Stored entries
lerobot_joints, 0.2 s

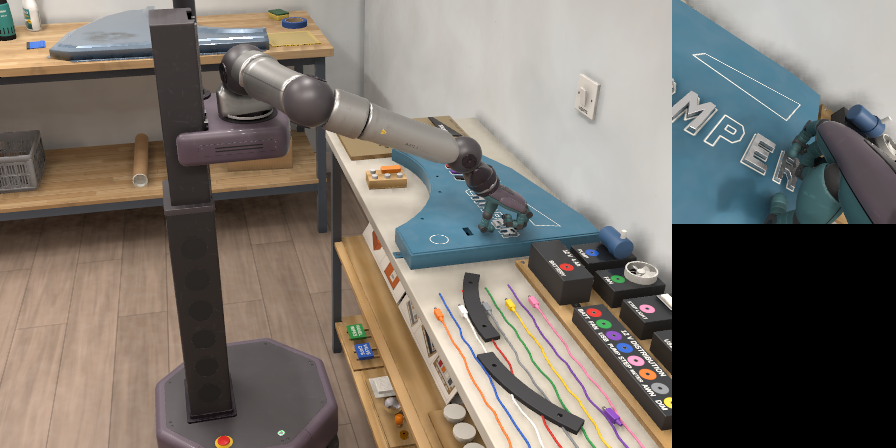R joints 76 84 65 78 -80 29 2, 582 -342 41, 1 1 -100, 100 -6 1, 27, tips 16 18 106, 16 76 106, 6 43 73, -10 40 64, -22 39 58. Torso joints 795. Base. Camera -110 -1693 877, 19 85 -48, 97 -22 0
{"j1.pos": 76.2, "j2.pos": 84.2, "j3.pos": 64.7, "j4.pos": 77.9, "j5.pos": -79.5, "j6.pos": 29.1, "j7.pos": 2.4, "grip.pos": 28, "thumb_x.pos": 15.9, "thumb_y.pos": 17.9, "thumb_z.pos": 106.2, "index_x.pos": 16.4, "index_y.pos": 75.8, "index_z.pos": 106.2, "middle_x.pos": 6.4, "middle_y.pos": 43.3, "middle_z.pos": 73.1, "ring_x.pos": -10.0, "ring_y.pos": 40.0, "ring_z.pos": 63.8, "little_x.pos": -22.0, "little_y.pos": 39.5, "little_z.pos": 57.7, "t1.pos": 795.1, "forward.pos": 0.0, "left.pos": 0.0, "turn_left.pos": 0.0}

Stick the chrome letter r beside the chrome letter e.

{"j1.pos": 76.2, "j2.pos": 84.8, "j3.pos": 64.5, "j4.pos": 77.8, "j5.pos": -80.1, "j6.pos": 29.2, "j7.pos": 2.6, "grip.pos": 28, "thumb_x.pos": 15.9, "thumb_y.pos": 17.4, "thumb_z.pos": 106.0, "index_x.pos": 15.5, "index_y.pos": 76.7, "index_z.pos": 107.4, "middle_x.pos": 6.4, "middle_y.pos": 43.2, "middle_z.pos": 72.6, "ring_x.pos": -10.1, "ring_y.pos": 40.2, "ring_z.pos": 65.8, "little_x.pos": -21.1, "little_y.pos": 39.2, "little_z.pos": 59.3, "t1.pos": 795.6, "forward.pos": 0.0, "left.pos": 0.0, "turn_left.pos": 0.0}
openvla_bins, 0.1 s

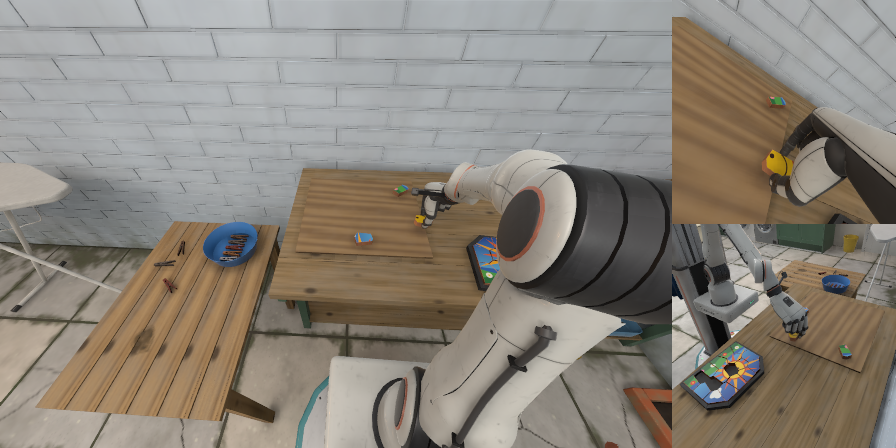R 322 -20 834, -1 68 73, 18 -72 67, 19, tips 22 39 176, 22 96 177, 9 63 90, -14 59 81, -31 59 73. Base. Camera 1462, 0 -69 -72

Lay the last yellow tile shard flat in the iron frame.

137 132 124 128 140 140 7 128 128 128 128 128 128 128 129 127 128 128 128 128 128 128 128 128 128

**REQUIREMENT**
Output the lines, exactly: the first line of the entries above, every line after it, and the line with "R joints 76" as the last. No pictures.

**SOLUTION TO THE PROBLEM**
lerobot_joints, 0.2 s

R joints 76 84 65 78 -80 29 2, 582 -342 41, 1 1 -100, 100 -6 1, 27, tips 16 18 106, 16 76 106, 6 43 73, -10 40 64, -22 39 58. Torso joints 795. Base. Camera -110 -1693 877, 19 85 -48, 97 -22 0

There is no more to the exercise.